A thermal resistance-based method for the optimal design of central variable water/air volume chiller systems

Varying water/air volume (VWV/VAV) favors the performance improvement of central chiller systems. However, due to the lack of an intrinsic relation connecting these design parameters to the requirements, both the operating parameters of variable speed pumps/fans (VSP/VSF) and the structural parameters of heat exchangers are usually designed empirically or semi-empirically, which offers a huge potential for energy conservation. Therefore, through analyzing the heat transfer processes in each heat exchanger of a central VWV/VAV chiller system by the entransy-dissipation-based thermal resistance (EDTR) and studying the fluid flow processes by the characteristics of VSPs/VSFs and pipeline pressure drops, respectively, we yield the formulas connecting the areas of each heat exchanger and the rotating speeds of each VSP/VSF directly to the design requirements.

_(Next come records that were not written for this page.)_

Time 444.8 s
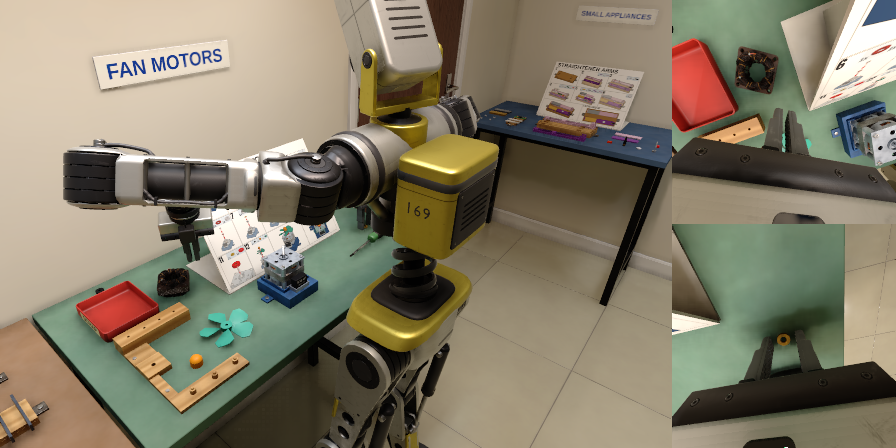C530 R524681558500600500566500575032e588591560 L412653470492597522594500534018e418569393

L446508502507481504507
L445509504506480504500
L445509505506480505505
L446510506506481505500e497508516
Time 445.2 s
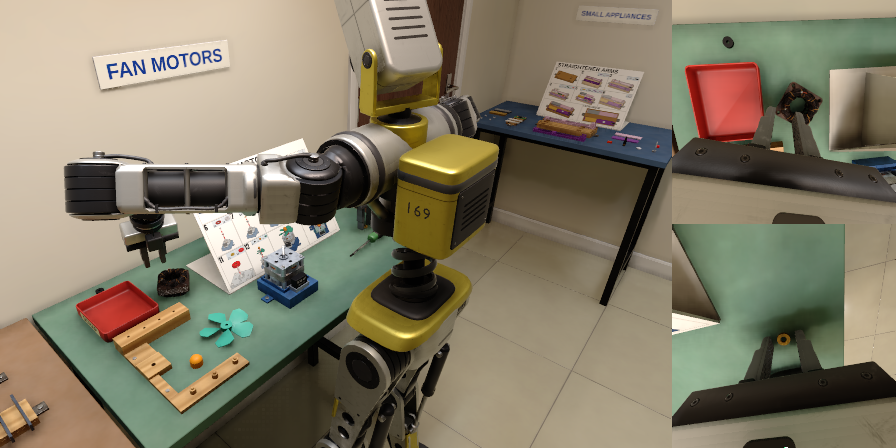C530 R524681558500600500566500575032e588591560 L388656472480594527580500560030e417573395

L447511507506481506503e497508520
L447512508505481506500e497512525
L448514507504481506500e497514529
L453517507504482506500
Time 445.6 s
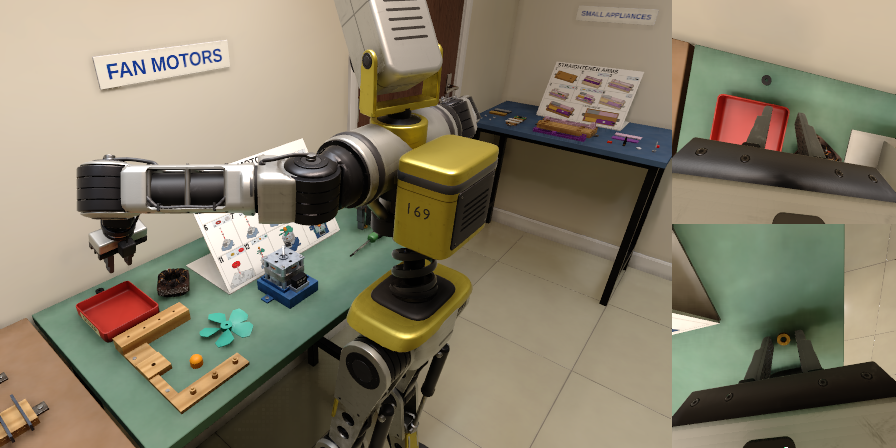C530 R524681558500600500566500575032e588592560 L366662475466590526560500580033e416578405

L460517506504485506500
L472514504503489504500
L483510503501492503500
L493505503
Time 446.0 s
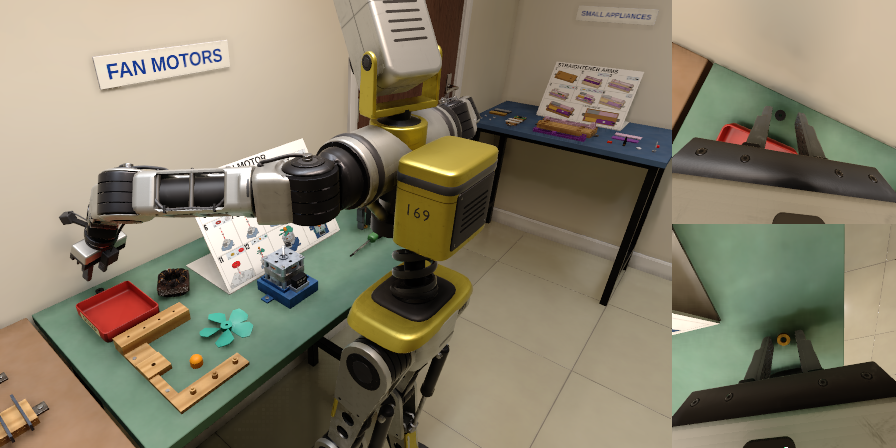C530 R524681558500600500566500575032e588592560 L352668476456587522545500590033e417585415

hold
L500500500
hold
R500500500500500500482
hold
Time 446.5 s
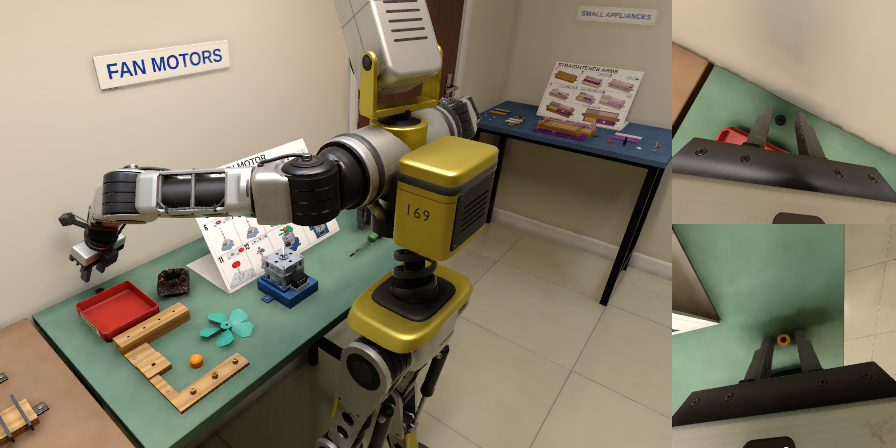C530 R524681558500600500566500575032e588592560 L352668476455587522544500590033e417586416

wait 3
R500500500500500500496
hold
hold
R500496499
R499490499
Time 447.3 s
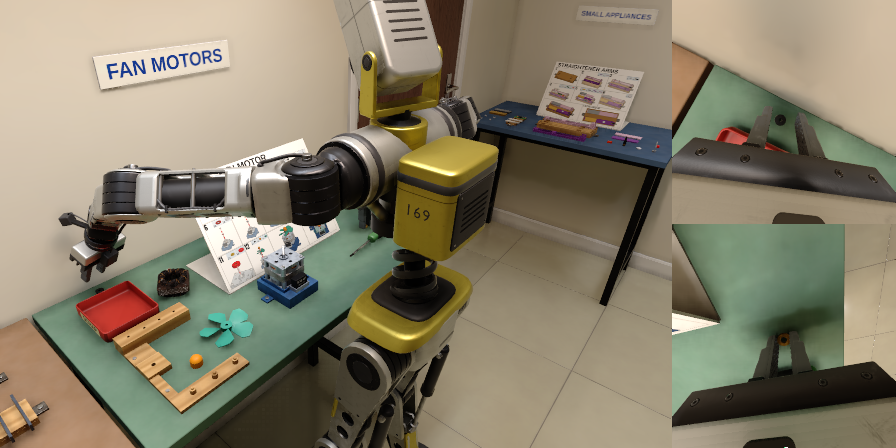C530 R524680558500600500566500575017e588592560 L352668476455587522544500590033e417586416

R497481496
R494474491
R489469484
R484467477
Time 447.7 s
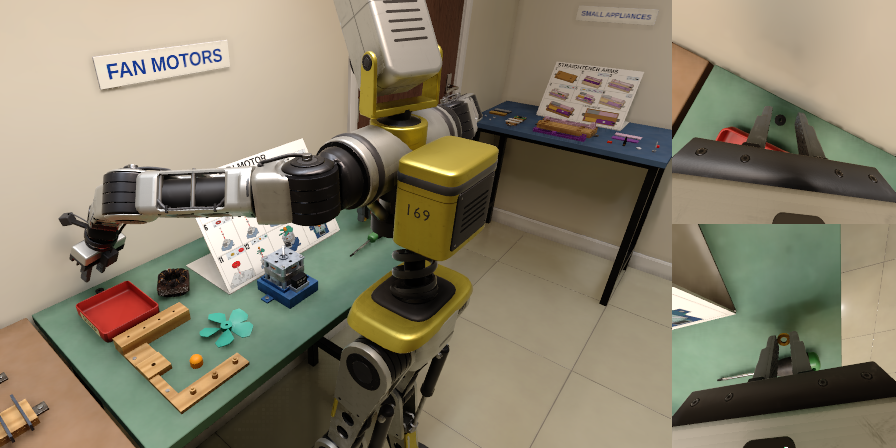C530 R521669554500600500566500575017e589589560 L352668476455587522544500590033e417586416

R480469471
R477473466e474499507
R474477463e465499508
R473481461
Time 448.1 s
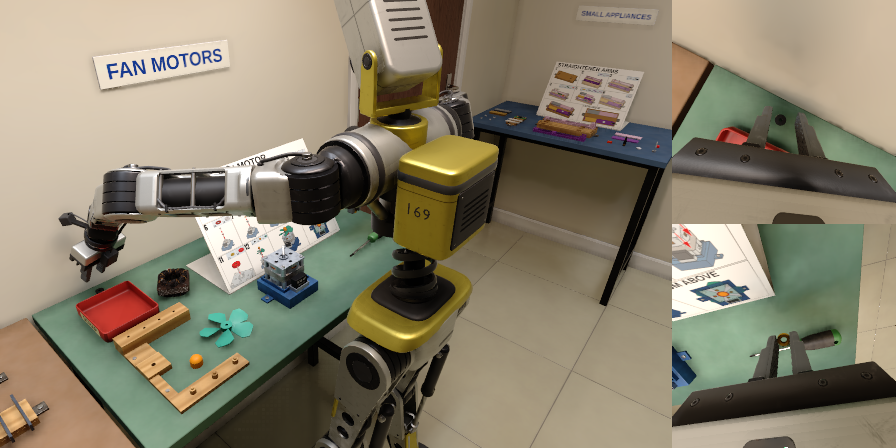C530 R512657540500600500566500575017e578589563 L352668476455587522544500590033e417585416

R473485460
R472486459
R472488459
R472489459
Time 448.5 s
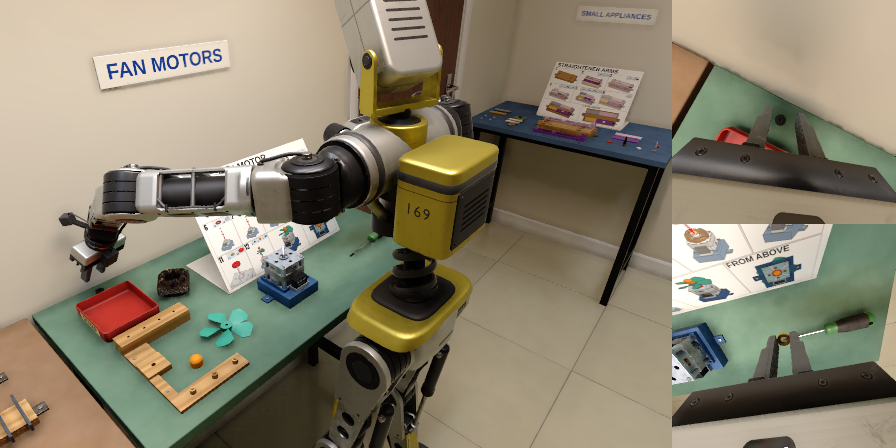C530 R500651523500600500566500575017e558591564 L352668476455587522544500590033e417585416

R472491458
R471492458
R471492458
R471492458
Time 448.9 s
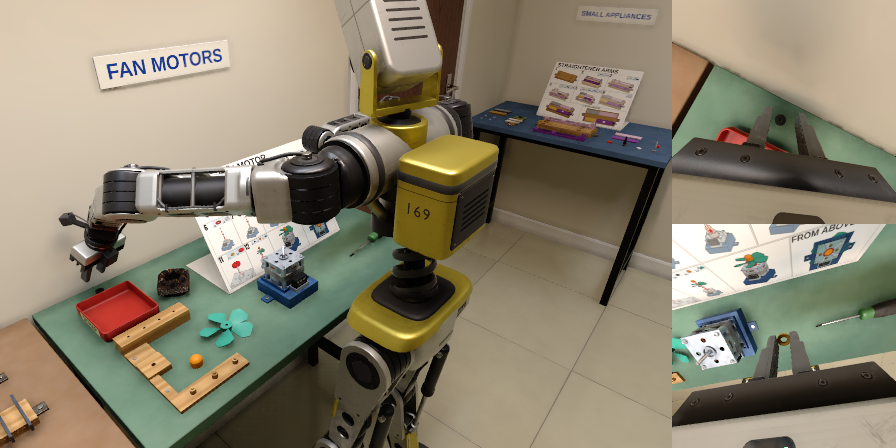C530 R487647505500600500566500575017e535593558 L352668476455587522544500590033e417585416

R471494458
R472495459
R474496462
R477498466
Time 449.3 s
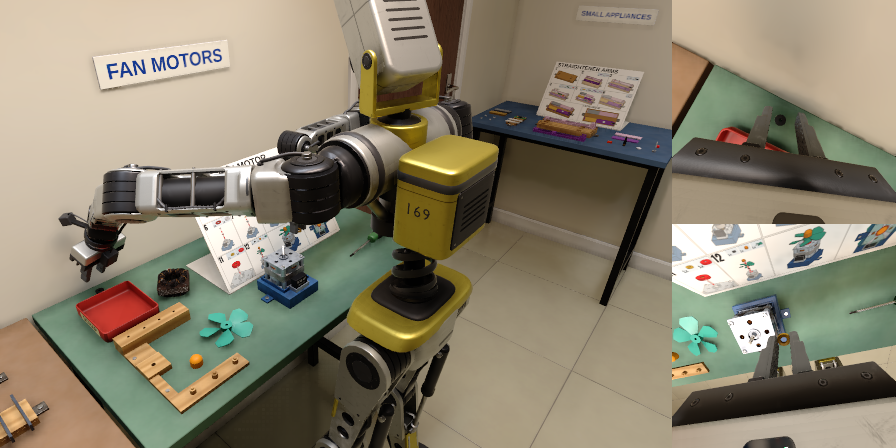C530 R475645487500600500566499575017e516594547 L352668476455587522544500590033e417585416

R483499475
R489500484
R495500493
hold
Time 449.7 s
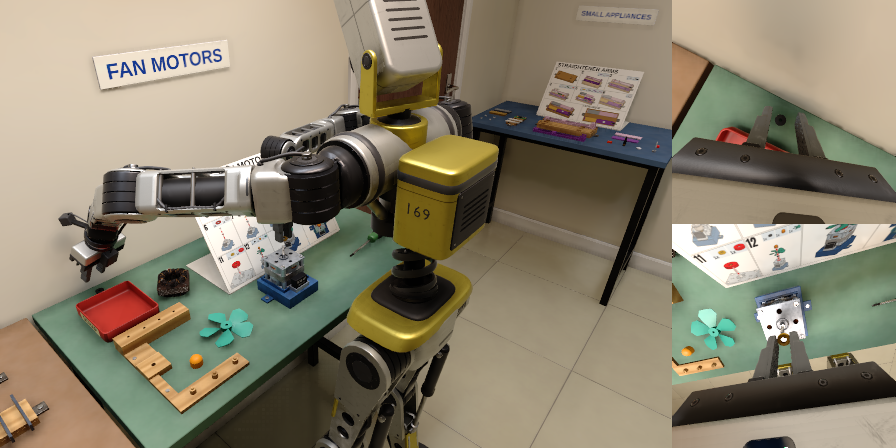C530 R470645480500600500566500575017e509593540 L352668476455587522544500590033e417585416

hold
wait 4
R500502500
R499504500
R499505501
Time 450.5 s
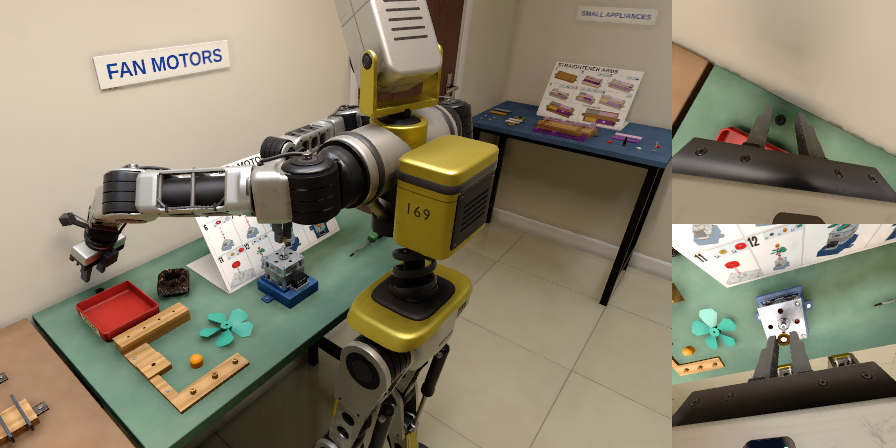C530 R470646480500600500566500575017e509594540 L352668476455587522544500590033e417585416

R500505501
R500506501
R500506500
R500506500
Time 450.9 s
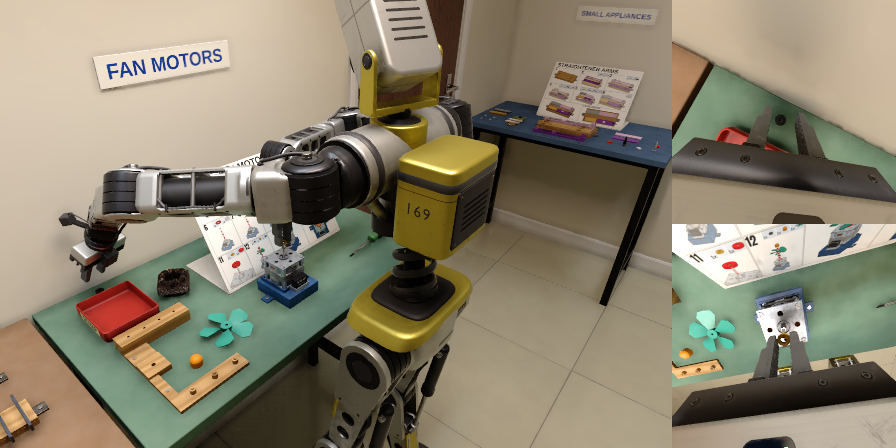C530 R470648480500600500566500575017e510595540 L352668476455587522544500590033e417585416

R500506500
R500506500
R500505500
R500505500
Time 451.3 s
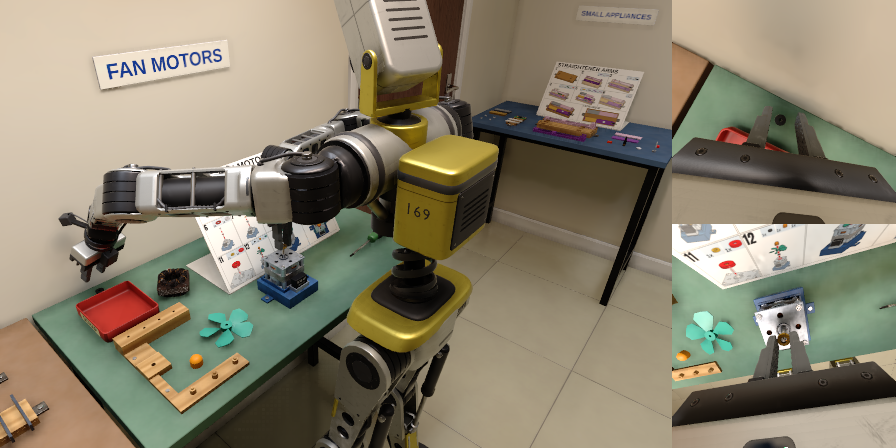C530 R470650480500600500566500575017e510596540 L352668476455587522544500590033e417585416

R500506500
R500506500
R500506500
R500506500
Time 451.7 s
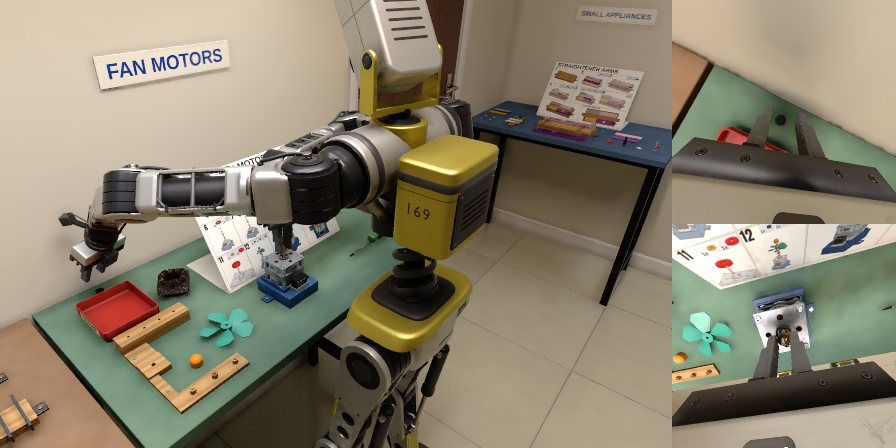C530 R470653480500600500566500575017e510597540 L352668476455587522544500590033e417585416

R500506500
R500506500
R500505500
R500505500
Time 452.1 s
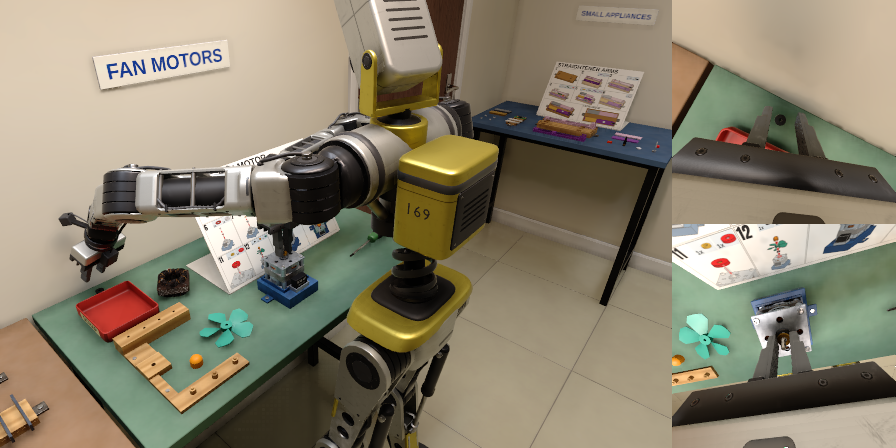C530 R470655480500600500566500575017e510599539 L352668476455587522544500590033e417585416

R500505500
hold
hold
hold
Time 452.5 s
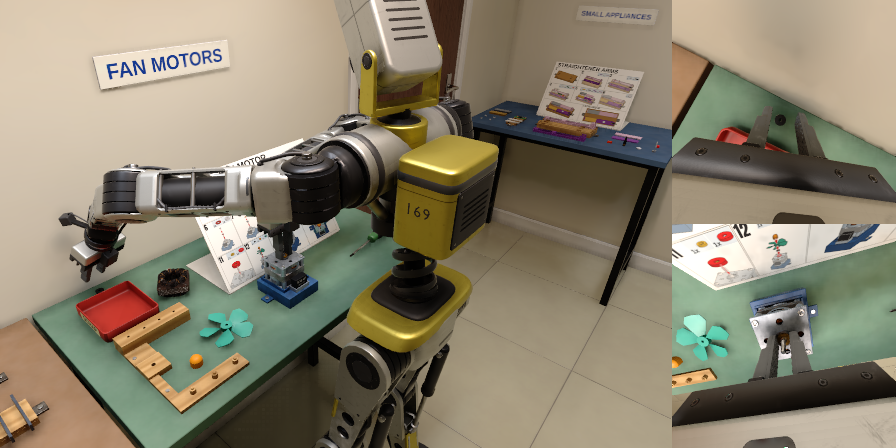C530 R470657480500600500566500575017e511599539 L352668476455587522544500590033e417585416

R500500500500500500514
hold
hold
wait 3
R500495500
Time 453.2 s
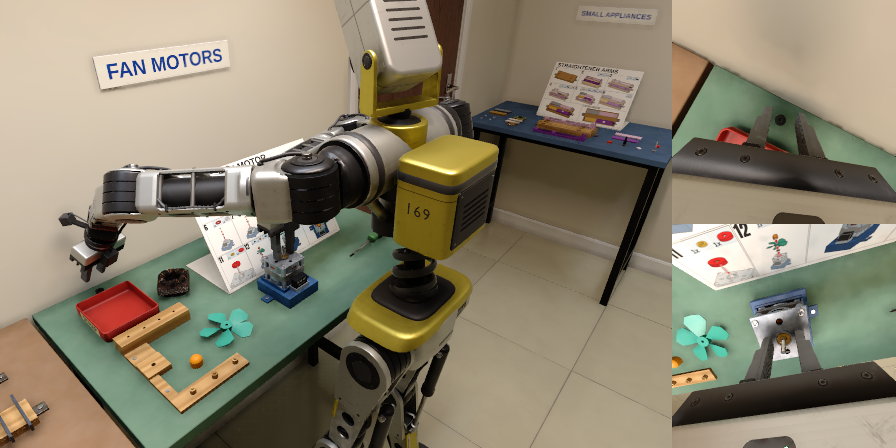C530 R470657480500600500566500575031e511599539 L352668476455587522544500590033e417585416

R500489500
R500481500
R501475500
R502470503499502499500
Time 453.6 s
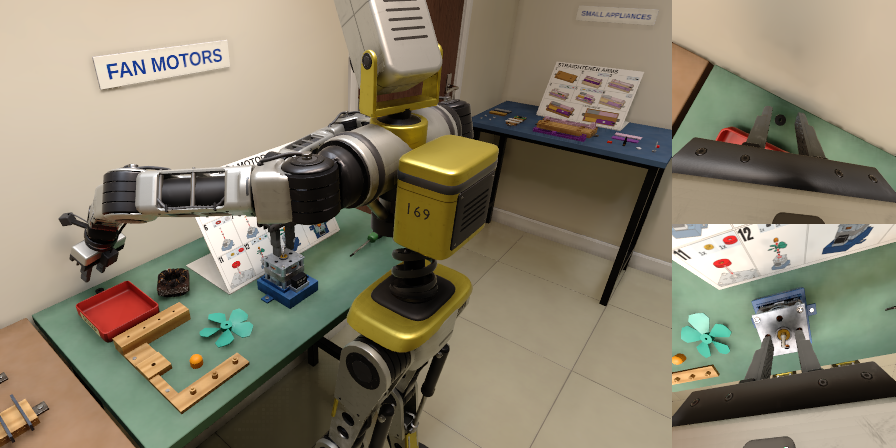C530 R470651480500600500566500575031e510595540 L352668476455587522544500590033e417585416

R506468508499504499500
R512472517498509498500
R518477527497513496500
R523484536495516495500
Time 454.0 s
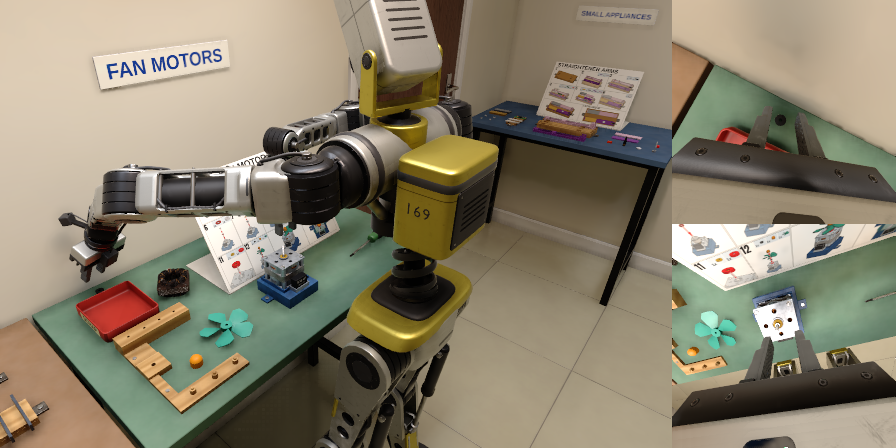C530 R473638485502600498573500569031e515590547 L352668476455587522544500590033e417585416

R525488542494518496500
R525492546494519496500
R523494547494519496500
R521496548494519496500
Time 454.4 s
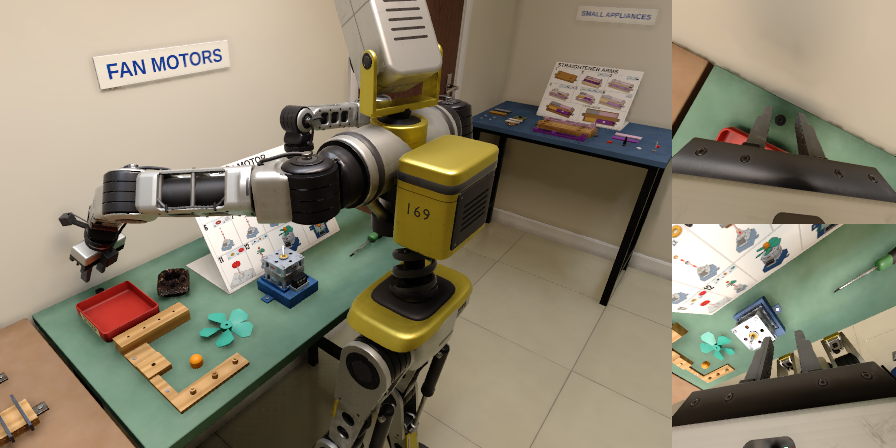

Combining these formulas with the conditional extremum method gives several optimization equations corresponded to different optimization objectives. Simultaneously solving these equations directly gives the optimal area allocation of each heat exchanger and the operating parameters of VSPs and VSFs, which successfully avoid the limitation of the trial-and-error method. Finally, a simple central VWV/VAV chiller system is taken as an example to illustrate the applications of the newly proposed optimization method.